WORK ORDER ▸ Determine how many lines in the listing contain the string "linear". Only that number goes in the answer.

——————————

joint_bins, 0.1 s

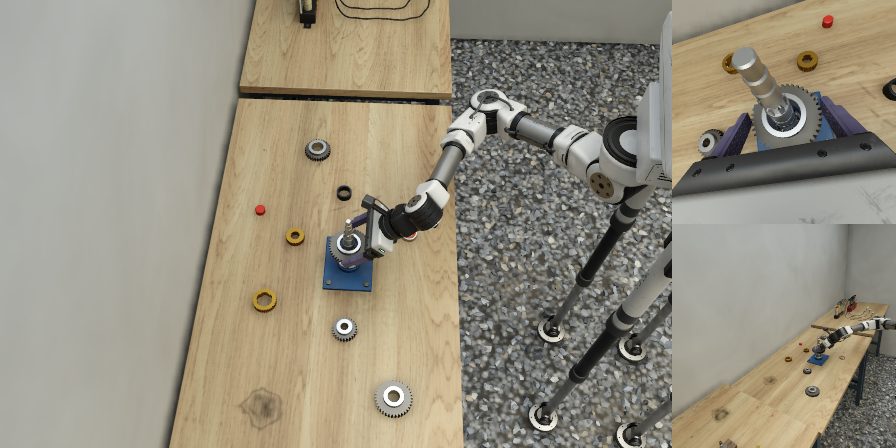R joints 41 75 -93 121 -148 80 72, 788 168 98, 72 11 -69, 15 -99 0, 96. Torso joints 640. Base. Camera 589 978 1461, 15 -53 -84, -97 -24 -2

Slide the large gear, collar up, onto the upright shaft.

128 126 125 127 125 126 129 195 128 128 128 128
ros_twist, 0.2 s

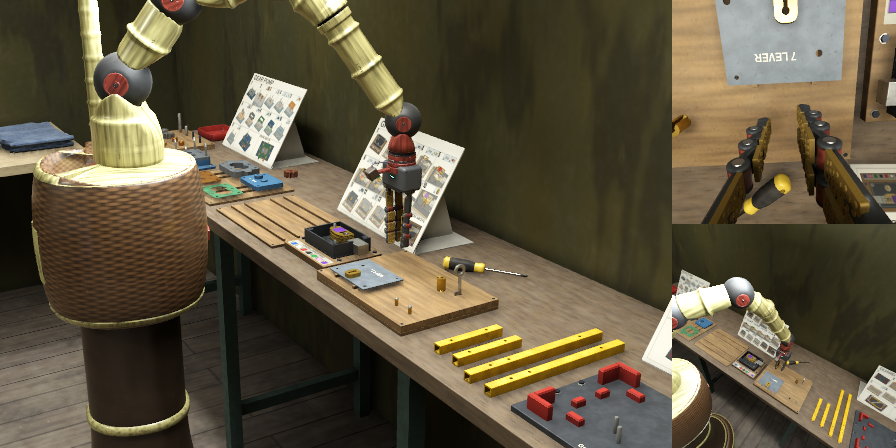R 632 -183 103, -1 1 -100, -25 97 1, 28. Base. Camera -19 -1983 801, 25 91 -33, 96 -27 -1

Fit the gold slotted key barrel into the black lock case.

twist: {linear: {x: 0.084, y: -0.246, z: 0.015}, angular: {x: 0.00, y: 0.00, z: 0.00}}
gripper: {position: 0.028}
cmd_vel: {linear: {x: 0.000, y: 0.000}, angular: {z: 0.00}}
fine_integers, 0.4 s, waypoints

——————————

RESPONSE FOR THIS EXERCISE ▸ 2